Мурлов вздохнул. Ну как, как с такими товарищами общаться? Как им идти навстречу? Как с ними жить вообще?

— Все, все, — снова прорезалась голосом бывшая жена, — я нашла карточку. Записывай.

Она продиктовала цифры. Мурлов вбил их в ячейку для перевода средств в «онлайн-банке». Помедлил пальцем над клавишей. Нажал. Пом. Его счет уменьшился на сто тысяч.

— Эй, — произнес он в телефон, — ты еще слушаешь?

— Да-да, Валентин, — отозвалась Татьяна.

— Ушло. Через полгода вернешь.

— Конечно, Валентин!

— Все.

— Спасибо бо…

Мурлов нажал на значок прекращения соединения. Какое-то время он сидел неподвижно, думая, какая же тварь его бывшая жена. Существо, каким-то случайным образом проникшее в его жизнь и даже родившее от него сына. Любил ли он ее? Разве что в редкие моменты. И именно в эти моменты понимал, что ничего общего между ними нет и быть не может. А уж ее претензии на то, чтобы он не закрывался от нее…

Смешно. Есть первое правило. Все, что может быть закрыто, должно быть закрыто. Внутренний мир — тем более. Как ему хотелось двинуть ей в зубы, когда она вдруг начинала приставать к нему с расспросами! Что ты делаешь, Валентин? А чем ты займешься завтра? А у тебя есть мечта?

Бум! Бум! Бум! — в зубы.

Но ладно, проехали, забыли. Жертва принесена. Следовательно, и план другой, без дружбы и долгих ухаживаний.

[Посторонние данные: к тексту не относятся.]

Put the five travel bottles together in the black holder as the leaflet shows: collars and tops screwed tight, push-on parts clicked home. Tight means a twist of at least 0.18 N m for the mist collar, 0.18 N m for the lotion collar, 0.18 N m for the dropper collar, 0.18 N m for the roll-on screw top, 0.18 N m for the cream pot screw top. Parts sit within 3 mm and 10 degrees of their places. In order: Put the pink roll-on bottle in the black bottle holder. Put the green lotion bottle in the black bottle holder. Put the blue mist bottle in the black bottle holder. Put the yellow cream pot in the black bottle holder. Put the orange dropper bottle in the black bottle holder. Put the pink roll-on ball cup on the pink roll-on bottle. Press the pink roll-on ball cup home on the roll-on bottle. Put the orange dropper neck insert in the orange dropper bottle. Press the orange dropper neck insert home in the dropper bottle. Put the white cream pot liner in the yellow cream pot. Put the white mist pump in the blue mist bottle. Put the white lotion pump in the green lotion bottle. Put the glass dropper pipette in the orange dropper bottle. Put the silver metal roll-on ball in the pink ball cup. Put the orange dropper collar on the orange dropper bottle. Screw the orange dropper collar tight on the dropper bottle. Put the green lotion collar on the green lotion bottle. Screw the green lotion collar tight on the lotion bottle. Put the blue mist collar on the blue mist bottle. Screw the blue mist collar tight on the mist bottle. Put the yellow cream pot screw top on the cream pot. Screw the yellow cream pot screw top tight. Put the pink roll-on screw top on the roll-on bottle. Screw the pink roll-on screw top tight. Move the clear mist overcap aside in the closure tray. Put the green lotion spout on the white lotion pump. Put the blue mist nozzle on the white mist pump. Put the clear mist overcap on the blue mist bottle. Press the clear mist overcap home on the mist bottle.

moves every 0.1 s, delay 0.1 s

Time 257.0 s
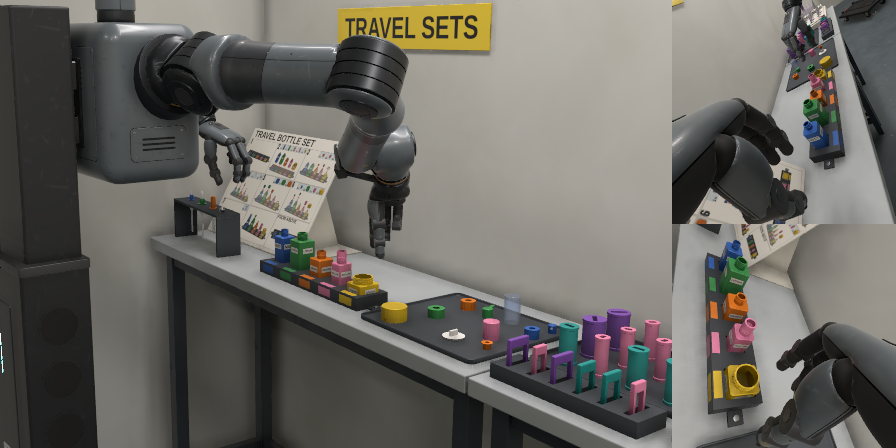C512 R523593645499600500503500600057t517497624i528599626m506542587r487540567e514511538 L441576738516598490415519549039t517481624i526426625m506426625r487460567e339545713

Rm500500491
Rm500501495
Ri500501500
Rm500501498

Мурлов достал из гардероба хлопковый комбинезон, встряхнул, разложил на кровати, погладил вытертую бирку. Через несколько секунд к комбинезону прибавились прорезиненные перчатки и пояс с отделениями для инструментов.

Котик, котик, человек выходит на охоту. Он тоже любит охотиться, как и ты. Не знал? Увидишь!

Следующим этапом Мурлов приготовил приманку. У него была мысль использовать снотворное, но он отмел ее как недостойную настоящего охотника. К грудинке он добавил немного жареной курицы и жирный ломтик форели. Получилось вполне себе праздничное блюдо. Учитываем невысказанное желание приговоренного. А как вы думаете? Чтим традиции!

Далее Мурлов из длинного ящика под верстаком выбрал сеть с некрупной ячейкой, разложил ее сначала в гостиной, проверил нити и узлы, а потом вышел на участок и раскинул сеть уже на плитках между домом и боксом.

Замечательно.

Под скатом крыши на чуть выступающей балке прятался шкив. До него можно было дотронуться, вытянув руку. Встав на подвинутую лавку, Мурлов пропустил через шкив отрез веревки. Один конец вывел к окну, на другом соорудил петлю и подцепил к ней за карабины на свободных концах уже пришитую по углам сети бечевку.

Все для тебя, котик!

Для испытаний Мурлов положил на сеть чурбачок, расправил ее, чтобы бечевка свисала свободно, отступил и потянул веревку через шкив. Сеть с легким звоном схлопнулась по углам и взлетела вместе с чурбачком вверх. Мурлов поморщился. Медленно, нет? А если шустрый рыжий гость успеет отскочить? Он разложил сеть снова и потянул уже резче. Сеть сложилась мешком, чурбачок затемнел сквозь ячею.

Все равно медленно. Здесь бы, конечно, с песиком потренироваться. Поставить в центр, сказать: «Сидеть», потом сказать: «Ко мне!» и потянуть. Вряд ли бы терьер стал жаловаться. Сходить что ли к соседу и одолжить собачонку на полчаса?

Мысль, конечно, была несерьезная. Как еще объясниться? Извините, мне ваш песик для котика нужен?

Хмыкнув, Мурлов в очередной раз разложил сеть, поправил свисающую бечевку. Может, укоротить? Только видно будет, углы загнутся. Слишком подозрительно. Был бы Мурлов котом, обошел бы за километр. И еще не известно, как все это сработает из окна. Не рядом же, в конце концов, ему стоять? Хорош он будет, демаскирующий ловушку в метре от блюдца. Что за придурок? — подумает котик.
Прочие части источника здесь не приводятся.